Approximately, 93%, 5%, 1%, and 1% of VAs enter the C6, C5, C4, and C7 TFs, respectively [9]. In addition, variations in the VA origin and level of entry into the TF are strongly related [9]. Extremely rarely, the VA enters the C3 TF [8]. The right VA of our patient entered the C3 TF, and the two of the three previously reported cases of independent (or isolated) right VA arising from the right CCA entered the C4 TF [4, 9]; the entry level of the TF was not described in the other case [5]. In both our patient and Ishikawa’s patient, the associating left VA of the AA origin entered the C3 TF. When the VA enters at a higher level of the TF, it takes an anterior course, which is a dangerous situation in cases requiring anterior neck surgery.

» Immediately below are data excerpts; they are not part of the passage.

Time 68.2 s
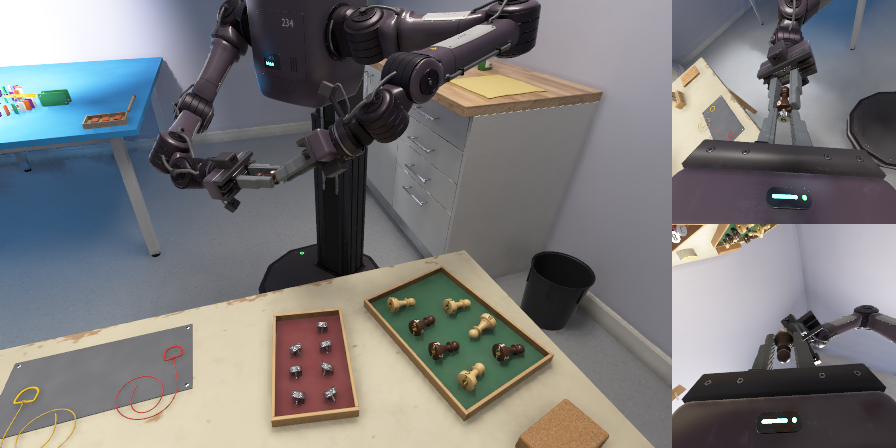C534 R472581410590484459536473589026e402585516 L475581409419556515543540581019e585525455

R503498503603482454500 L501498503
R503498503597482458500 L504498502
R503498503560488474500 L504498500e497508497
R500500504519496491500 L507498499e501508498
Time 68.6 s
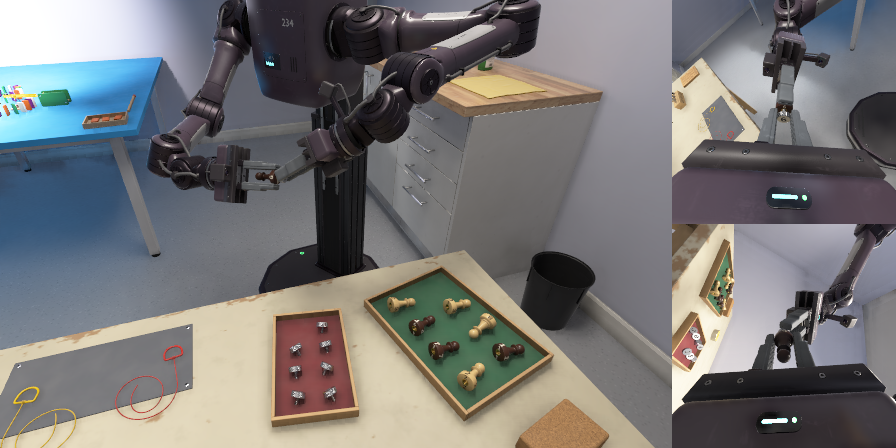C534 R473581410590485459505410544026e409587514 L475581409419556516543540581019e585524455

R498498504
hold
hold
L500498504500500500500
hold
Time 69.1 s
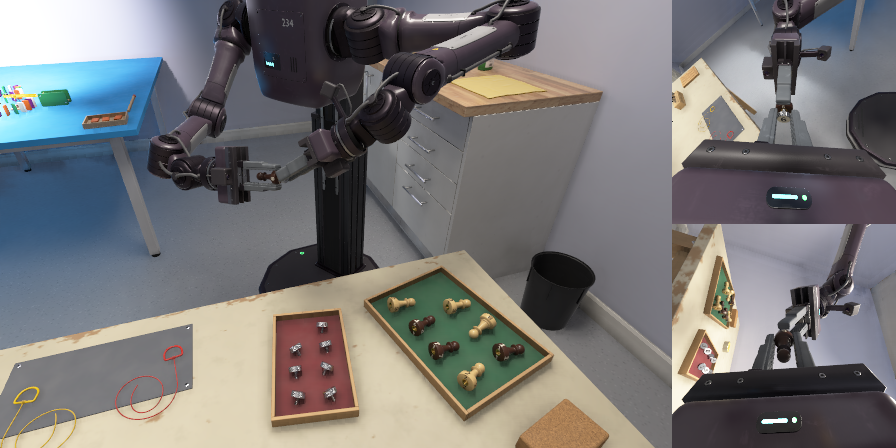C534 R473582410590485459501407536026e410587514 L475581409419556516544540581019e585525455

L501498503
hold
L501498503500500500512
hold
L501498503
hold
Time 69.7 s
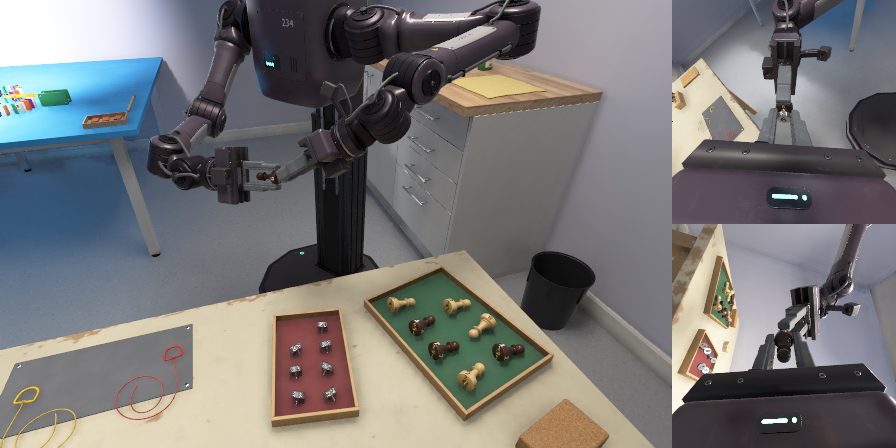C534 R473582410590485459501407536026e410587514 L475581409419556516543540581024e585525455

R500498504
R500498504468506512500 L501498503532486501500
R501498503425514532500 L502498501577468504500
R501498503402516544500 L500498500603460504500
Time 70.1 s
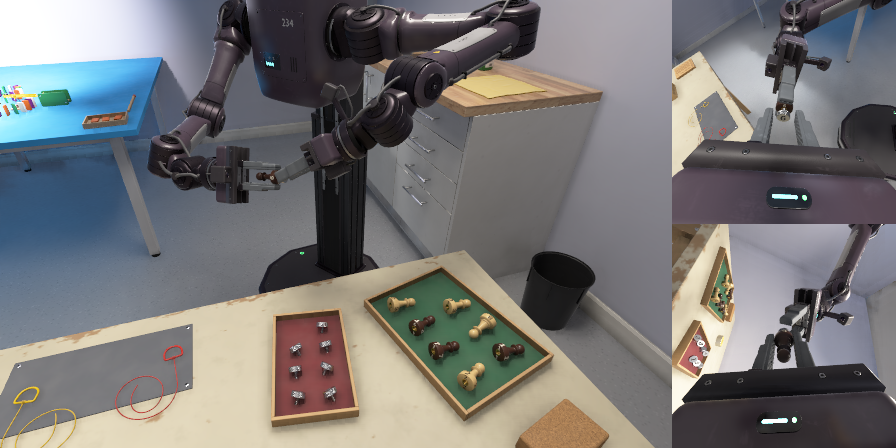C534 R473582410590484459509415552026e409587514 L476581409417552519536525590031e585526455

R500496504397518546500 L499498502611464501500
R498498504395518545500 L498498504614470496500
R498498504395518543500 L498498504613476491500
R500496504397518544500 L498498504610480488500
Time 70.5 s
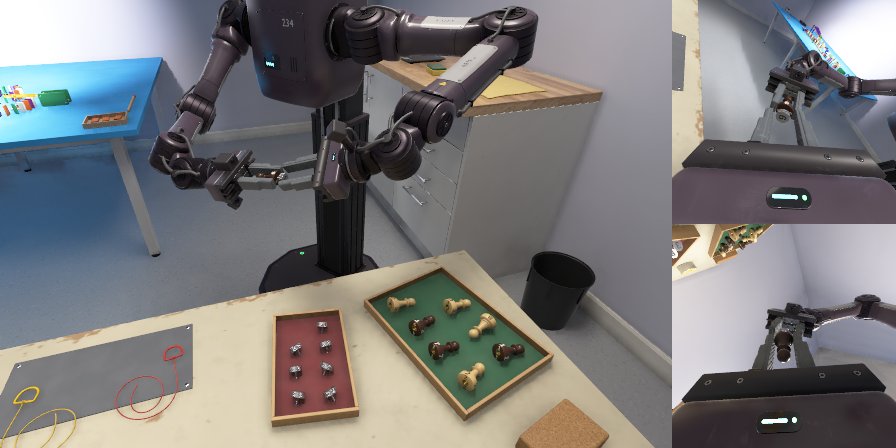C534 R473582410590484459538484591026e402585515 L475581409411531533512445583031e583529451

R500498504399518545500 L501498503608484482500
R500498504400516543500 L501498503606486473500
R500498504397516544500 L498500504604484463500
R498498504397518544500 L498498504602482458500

The clinical significance of these arterial variations is limited; however, to avoid complications, it is important to recognize the presence of these variations before performing anterior neck surgery. Recognition of these arterial variations before such a procedure is also important to both reduce the examination time and prevent failure of VA catheterization.

Conclusions

We encountered an extremely rare case of a right VA arising from the proximal right CCA without the association of an aberrant right SA. This variation may be formed when the fifth segmental artery persists instead of the seventh segmental artery. The right VA enters the C3 TF at an extremely high level. The anterior course it takes can make anterior neck surgery dangerous.